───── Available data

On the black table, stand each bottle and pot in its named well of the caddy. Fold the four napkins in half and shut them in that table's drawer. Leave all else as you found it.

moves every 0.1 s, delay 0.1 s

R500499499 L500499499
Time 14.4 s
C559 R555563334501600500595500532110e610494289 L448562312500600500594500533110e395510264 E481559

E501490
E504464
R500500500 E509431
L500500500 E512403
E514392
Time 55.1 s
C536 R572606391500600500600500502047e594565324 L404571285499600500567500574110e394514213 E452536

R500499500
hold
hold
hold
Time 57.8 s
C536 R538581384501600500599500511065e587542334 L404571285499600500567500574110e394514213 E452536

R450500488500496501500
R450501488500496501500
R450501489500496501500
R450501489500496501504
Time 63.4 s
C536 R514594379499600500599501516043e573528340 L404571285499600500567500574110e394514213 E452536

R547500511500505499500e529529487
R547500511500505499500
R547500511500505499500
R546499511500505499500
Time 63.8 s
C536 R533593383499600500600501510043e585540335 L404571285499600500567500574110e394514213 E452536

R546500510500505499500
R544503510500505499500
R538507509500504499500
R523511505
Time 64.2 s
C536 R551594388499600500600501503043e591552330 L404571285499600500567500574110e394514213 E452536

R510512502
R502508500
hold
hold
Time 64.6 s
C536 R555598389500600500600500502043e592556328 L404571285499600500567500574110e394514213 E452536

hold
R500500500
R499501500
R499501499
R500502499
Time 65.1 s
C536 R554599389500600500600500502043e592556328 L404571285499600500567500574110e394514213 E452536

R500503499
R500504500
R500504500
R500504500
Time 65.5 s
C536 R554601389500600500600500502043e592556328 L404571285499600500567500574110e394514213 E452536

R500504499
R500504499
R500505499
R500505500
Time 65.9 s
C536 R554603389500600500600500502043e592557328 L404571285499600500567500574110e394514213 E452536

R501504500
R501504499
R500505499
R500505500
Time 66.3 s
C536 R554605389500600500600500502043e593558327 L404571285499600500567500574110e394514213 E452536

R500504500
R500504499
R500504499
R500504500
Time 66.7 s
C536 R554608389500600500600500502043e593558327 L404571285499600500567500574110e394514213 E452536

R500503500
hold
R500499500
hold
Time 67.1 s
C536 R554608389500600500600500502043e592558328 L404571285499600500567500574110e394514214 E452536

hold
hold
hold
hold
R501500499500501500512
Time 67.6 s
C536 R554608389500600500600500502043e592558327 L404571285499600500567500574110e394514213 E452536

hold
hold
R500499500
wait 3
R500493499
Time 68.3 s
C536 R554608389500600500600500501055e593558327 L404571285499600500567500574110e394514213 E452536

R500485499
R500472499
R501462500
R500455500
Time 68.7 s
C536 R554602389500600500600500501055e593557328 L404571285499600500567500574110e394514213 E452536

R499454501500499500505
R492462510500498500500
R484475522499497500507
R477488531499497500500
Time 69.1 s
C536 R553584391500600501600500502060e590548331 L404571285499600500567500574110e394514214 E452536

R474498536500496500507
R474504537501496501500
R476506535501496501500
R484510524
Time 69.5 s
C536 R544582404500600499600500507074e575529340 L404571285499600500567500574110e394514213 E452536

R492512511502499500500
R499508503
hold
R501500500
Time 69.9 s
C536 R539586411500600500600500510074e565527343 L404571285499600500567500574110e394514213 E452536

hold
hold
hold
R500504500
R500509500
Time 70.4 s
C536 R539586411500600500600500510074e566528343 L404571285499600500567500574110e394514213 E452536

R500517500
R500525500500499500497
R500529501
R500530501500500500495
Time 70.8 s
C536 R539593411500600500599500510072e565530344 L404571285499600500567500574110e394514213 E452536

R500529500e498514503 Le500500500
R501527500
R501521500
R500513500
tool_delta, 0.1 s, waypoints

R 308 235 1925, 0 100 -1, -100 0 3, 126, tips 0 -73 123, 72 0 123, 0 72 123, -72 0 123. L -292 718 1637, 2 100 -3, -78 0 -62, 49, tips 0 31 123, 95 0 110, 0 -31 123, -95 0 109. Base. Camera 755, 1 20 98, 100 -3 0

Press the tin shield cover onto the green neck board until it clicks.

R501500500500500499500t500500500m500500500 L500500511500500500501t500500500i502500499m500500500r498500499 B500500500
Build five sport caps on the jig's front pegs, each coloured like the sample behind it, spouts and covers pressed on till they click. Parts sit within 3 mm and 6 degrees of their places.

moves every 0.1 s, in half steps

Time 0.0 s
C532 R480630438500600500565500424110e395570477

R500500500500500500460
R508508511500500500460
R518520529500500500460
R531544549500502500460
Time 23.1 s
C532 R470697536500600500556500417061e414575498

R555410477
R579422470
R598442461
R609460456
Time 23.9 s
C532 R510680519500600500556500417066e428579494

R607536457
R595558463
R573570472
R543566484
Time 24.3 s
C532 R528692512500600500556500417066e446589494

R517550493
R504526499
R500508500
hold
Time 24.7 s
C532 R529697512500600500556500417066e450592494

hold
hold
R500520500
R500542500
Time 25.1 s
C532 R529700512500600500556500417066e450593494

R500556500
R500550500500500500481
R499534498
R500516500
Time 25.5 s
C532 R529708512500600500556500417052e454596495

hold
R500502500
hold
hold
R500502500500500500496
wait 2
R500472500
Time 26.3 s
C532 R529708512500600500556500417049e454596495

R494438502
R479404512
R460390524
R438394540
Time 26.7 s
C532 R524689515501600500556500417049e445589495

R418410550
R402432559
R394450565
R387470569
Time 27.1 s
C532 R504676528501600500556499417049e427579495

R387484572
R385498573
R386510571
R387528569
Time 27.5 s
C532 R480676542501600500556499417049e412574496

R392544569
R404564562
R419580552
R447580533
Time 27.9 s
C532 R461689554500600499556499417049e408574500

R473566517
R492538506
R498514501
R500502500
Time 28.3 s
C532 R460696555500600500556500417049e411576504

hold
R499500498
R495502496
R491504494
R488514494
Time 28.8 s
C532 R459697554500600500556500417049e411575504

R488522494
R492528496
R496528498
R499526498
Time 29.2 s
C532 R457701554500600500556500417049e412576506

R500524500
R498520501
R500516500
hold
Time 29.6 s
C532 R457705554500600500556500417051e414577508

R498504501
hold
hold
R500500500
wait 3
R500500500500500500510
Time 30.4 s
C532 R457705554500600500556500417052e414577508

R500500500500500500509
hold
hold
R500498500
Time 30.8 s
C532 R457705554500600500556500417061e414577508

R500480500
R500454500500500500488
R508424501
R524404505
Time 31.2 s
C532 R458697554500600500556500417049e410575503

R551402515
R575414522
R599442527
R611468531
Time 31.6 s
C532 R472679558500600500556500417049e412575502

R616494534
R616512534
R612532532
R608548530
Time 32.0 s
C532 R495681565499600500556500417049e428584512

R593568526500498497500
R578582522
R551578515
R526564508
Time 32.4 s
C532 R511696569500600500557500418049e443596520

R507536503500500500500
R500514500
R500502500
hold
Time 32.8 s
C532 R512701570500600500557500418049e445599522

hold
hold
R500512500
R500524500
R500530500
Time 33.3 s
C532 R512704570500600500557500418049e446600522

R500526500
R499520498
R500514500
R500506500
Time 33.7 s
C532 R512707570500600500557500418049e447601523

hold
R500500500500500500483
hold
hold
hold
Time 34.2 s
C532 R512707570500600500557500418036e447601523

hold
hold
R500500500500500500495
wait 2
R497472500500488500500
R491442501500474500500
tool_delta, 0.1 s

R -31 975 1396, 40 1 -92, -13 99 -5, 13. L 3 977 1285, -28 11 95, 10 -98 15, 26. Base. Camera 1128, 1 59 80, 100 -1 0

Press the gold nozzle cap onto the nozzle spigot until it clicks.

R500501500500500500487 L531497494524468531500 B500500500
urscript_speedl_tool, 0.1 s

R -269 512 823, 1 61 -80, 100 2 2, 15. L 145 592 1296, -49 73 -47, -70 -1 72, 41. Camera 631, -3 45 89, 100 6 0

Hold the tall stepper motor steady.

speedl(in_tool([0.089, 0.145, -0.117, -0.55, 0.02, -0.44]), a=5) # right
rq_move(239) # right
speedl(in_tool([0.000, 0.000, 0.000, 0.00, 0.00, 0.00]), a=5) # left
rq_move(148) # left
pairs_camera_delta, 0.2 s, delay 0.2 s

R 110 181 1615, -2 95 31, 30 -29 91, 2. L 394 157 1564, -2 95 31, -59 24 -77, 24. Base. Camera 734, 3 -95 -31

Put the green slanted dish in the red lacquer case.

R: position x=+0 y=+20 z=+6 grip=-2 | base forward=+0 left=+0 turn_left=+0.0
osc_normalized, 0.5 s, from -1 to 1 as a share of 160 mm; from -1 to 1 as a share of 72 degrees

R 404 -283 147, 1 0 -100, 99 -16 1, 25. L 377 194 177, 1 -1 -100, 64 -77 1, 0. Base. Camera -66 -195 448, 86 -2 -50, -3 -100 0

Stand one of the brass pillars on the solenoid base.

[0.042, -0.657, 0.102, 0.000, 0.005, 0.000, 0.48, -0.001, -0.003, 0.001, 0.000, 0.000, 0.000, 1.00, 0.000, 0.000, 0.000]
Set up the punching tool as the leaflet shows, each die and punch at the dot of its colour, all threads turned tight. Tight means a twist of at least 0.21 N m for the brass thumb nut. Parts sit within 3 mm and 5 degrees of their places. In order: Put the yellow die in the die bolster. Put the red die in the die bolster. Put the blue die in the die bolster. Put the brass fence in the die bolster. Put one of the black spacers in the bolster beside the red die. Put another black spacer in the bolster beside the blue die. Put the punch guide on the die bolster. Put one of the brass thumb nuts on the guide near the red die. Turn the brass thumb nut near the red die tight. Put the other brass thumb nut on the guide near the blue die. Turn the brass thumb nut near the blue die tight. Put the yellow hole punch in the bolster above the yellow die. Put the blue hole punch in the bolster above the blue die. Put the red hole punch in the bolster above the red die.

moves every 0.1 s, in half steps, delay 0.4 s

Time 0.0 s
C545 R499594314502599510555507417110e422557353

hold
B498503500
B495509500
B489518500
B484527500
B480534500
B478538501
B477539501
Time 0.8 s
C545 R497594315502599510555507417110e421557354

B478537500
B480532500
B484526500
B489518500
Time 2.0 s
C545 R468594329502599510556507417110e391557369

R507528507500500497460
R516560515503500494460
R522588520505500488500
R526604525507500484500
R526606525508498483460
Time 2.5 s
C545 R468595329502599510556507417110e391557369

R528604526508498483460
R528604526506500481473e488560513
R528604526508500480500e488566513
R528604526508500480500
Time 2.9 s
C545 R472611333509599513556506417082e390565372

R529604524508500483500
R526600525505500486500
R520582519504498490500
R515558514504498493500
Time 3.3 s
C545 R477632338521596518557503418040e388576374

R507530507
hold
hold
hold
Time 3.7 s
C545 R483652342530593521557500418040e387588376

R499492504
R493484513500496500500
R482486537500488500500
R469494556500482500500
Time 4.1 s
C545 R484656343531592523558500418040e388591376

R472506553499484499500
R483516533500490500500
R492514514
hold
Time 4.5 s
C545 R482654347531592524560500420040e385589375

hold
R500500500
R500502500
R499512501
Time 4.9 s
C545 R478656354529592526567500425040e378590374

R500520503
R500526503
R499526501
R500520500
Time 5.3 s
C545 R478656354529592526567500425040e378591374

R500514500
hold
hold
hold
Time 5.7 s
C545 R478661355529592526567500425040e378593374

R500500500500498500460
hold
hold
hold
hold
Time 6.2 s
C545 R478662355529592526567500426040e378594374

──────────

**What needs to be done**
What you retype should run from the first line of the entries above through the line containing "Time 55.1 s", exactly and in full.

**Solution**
On the black table, stand each bottle and pot in its named well of the caddy. Fold the four napkins in half and shut them in that table's drawer. Leave all else as you found it.

moves every 0.1 s, delay 0.1 s

R500499499 L500499499
Time 14.4 s
C559 R555563334501600500595500532110e610494289 L448562312500600500594500533110e395510264 E481559

E501490
E504464
R500500500 E509431
L500500500 E512403
E514392
Time 55.1 s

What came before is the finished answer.